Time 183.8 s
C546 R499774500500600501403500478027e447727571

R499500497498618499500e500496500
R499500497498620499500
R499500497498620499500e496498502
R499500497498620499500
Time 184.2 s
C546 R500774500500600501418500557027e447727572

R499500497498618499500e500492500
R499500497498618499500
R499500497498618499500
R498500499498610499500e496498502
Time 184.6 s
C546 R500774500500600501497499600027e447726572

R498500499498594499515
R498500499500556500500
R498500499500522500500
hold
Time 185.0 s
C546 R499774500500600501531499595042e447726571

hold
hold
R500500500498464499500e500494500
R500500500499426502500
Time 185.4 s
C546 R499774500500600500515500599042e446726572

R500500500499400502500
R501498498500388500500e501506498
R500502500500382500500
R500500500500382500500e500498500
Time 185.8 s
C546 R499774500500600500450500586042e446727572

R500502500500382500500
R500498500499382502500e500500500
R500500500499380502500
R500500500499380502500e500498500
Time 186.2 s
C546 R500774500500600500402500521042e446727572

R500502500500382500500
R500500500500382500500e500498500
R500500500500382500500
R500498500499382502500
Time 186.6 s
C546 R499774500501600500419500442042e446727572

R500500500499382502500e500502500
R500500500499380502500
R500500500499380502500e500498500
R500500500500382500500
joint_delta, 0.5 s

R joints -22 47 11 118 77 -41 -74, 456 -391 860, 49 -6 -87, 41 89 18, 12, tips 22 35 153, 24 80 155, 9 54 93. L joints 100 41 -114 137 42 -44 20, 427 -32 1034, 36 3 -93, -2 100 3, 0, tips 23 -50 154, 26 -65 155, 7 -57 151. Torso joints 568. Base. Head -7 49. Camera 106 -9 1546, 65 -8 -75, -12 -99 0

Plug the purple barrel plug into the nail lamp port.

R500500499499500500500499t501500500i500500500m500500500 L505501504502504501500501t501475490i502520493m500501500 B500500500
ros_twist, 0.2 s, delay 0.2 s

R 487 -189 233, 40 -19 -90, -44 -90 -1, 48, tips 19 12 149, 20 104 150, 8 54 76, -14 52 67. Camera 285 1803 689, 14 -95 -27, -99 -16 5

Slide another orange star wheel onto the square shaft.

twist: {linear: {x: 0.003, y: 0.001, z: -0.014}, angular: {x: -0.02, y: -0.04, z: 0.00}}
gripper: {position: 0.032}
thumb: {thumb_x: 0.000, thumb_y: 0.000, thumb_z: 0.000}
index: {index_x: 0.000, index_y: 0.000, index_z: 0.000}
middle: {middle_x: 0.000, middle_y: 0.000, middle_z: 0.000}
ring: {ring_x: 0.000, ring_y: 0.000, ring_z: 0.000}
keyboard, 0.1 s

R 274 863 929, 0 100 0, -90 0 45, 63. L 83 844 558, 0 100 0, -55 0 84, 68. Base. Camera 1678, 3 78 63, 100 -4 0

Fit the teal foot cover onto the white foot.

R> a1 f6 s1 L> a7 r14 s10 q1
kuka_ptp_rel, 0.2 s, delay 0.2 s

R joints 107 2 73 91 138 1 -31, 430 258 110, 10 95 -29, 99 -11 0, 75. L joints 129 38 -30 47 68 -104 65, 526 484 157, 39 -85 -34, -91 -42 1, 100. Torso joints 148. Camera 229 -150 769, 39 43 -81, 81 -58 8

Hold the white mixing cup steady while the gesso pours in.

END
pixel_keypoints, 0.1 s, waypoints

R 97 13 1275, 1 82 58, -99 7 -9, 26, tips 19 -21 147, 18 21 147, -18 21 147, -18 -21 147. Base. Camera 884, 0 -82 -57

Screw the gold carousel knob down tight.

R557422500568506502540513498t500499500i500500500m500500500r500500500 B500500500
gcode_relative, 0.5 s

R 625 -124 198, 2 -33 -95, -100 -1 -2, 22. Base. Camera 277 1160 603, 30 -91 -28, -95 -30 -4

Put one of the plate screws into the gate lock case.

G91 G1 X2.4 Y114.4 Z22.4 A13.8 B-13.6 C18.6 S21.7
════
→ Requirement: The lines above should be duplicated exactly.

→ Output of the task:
Time 183.8 s
C546 R499774500500600501403500478027e447727571

R499500497498618499500e500496500
R499500497498620499500
R499500497498620499500e496498502
R499500497498620499500
Time 184.2 s
C546 R500774500500600501418500557027e447727572

R499500497498618499500e500492500
R499500497498618499500
R499500497498618499500
R498500499498610499500e496498502
Time 184.6 s
C546 R500774500500600501497499600027e447726572

R498500499498594499515
R498500499500556500500
R498500499500522500500
hold
Time 185.0 s
C546 R499774500500600501531499595042e447726571

hold
hold
R500500500498464499500e500494500
R500500500499426502500
Time 185.4 s
C546 R499774500500600500515500599042e446726572

R500500500499400502500
R501498498500388500500e501506498
R500502500500382500500
R500500500500382500500e500498500
Time 185.8 s
C546 R499774500500600500450500586042e446727572

R500502500500382500500
R500498500499382502500e500500500
R500500500499380502500
R500500500499380502500e500498500
Time 186.2 s
C546 R500774500500600500402500521042e446727572

R500502500500382500500
R500500500500382500500e500498500
R500500500500382500500
R500498500499382502500
Time 186.6 s
C546 R499774500501600500419500442042e446727572

R500500500499382502500e500502500
R500500500499380502500
R500500500499380502500e500498500
R500500500500382500500
joint_delta, 0.5 s

R joints -22 47 11 118 77 -41 -74, 456 -391 860, 49 -6 -87, 41 89 18, 12, tips 22 35 153, 24 80 155, 9 54 93. L joints 100 41 -114 137 42 -44 20, 427 -32 1034, 36 3 -93, -2 100 3, 0, tips 23 -50 154, 26 -65 155, 7 -57 151. Torso joints 568. Base. Head -7 49. Camera 106 -9 1546, 65 -8 -75, -12 -99 0

Plug the purple barrel plug into the nail lamp port.

R500500499499500500500499t501500500i500500500m500500500 L505501504502504501500501t501475490i502520493m500501500 B500500500
ros_twist, 0.2 s, delay 0.2 s

R 487 -189 233, 40 -19 -90, -44 -90 -1, 48, tips 19 12 149, 20 104 150, 8 54 76, -14 52 67. Camera 285 1803 689, 14 -95 -27, -99 -16 5

Slide another orange star wheel onto the square shaft.

twist: {linear: {x: 0.003, y: 0.001, z: -0.014}, angular: {x: -0.02, y: -0.04, z: 0.00}}
gripper: {position: 0.032}
thumb: {thumb_x: 0.000, thumb_y: 0.000, thumb_z: 0.000}
index: {index_x: 0.000, index_y: 0.000, index_z: 0.000}
middle: {middle_x: 0.000, middle_y: 0.000, middle_z: 0.000}
ring: {ring_x: 0.000, ring_y: 0.000, ring_z: 0.000}
keyboard, 0.1 s

R 274 863 929, 0 100 0, -90 0 45, 63. L 83 844 558, 0 100 0, -55 0 84, 68. Base. Camera 1678, 3 78 63, 100 -4 0

Fit the teal foot cover onto the white foot.

R> a1 f6 s1 L> a7 r14 s10 q1
kuka_ptp_rel, 0.2 s, delay 0.2 s

R joints 107 2 73 91 138 1 -31, 430 258 110, 10 95 -29, 99 -11 0, 75. L joints 129 38 -30 47 68 -104 65, 526 484 157, 39 -85 -34, -91 -42 1, 100. Torso joints 148. Camera 229 -150 769, 39 43 -81, 81 -58 8

Hold the white mixing cup steady while the gesso pours in.

END
pixel_keypoints, 0.1 s, waypoints

R 97 13 1275, 1 82 58, -99 7 -9, 26, tips 19 -21 147, 18 21 147, -18 21 147, -18 -21 147. Base. Camera 884, 0 -82 -57

Screw the gold carousel knob down tight.

R557422500568506502540513498t500499500i500500500m500500500r500500500 B500500500
gcode_relative, 0.5 s

R 625 -124 198, 2 -33 -95, -100 -1 -2, 22. Base. Camera 277 1160 603, 30 -91 -28, -95 -30 -4

Put one of the plate screws into the gate lock case.

G91 G1 X2.4 Y114.4 Z22.4 A13.8 B-13.6 C18.6 S21.7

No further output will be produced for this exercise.